What is the real-world range of the Ola S1 Pro Gen 3? Owners report around 169 km in Eco for the 4 kWh against a 242 km IDC claim. A controlled independent test of the Gen 3 was not available at the time of writing.
Does the Bajaj Chetak support fast charging? No. Bajaj deliberately leaves out DC fast charging to protect the battery. The 3501 charges 0-80% in about 3 hours at home.
What is the MoveOS+ subscription? Ola’s software suite is free for three years, after which some features can require a paid subscription of up to Rs 10,000 per three years.
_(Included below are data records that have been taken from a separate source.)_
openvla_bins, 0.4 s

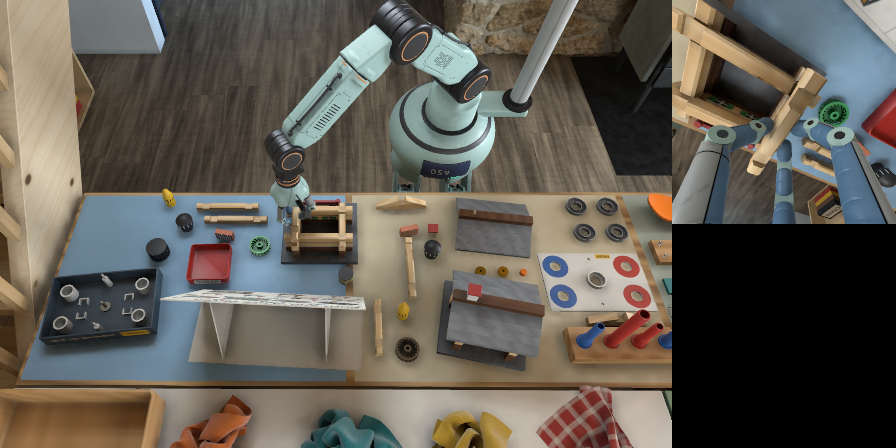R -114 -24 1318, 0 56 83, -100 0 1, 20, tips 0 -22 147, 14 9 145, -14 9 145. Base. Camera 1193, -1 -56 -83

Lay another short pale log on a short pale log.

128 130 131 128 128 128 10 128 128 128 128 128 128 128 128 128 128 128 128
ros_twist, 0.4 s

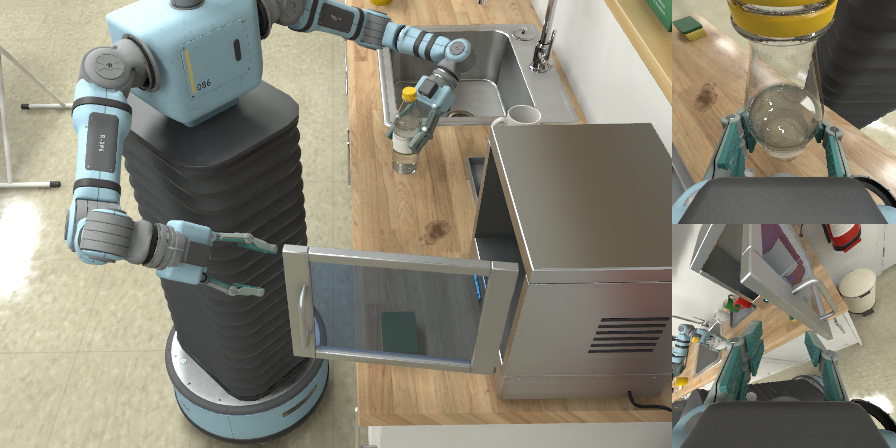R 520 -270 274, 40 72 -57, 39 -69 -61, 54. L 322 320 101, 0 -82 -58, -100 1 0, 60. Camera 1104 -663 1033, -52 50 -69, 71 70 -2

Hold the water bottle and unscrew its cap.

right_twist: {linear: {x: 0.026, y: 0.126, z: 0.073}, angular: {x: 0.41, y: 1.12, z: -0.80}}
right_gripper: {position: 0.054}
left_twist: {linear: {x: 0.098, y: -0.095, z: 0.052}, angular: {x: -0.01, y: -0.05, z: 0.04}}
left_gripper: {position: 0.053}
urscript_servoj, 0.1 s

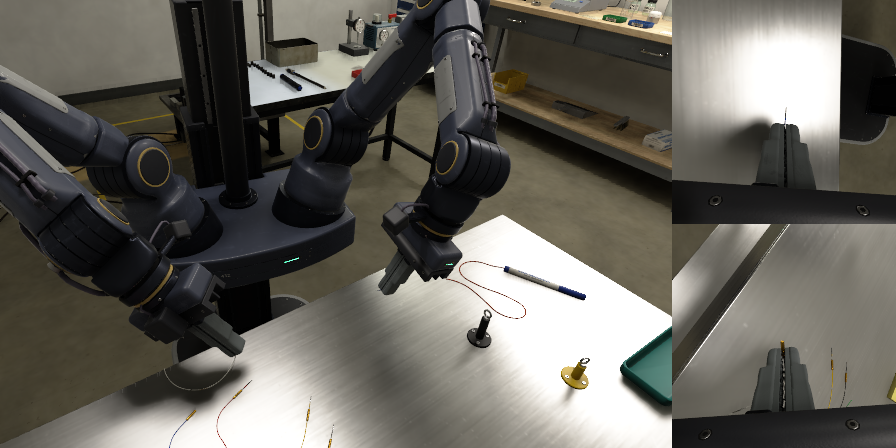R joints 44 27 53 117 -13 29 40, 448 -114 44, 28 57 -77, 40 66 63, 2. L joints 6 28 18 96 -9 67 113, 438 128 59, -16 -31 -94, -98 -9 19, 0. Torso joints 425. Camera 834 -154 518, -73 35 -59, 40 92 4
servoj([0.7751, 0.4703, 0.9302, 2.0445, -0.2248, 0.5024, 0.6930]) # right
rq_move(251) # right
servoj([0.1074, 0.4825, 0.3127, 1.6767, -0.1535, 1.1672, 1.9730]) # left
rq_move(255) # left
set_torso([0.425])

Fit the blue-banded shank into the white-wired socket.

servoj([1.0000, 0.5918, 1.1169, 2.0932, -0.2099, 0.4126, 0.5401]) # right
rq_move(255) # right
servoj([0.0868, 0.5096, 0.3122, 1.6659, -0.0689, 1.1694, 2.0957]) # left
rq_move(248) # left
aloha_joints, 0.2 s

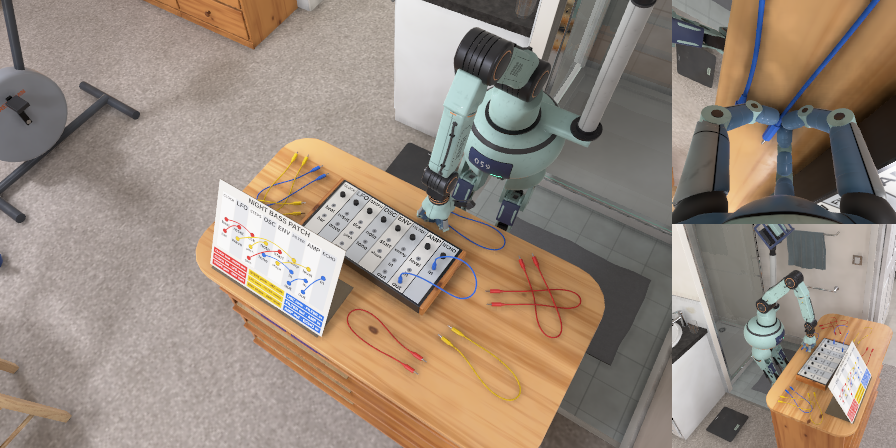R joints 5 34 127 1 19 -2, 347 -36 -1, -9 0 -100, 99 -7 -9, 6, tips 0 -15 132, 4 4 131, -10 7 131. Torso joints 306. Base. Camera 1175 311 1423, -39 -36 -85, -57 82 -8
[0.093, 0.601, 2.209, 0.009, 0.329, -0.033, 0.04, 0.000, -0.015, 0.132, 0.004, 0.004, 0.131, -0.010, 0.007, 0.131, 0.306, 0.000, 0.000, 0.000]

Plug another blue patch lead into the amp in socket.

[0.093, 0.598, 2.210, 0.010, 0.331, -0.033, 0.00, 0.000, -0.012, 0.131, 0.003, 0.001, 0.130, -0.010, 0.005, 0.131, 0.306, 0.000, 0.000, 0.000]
Factor it into long-term ownership cost.
Which has the better service network? The Chetak, by a wide margin, because it uses Bajaj’s 4,000-plus dealer network. Ola runs around 600 EV centres and is reducing its store count.
My Final Verdict
The Ola S1 Pro is the better machine on paper and remains the pick if performance and range are your priority and you have solid Ola service nearby. But for most people the Bajaj Chetak is the smarter buy in 2026: a metal body, the widest service network in the country, no software subscription, and a company on the way up rather than in retreat. When buyers are choosing it 4 to 1, that is not brand loyalty, it is hard-won trust.
For more, see my Ather 450X vs Bajaj Chetak and Simple One vs Ather 450X comparisons, plus the best electric scooters under 2 lakh .
Prices and specifications are as of June 2026 and sourced from the manufacturers and publications linked above. Real-world range varies with rider weight, terrain, weather and riding mode. Confirm the current on-road price and warranty at your dealer before buying.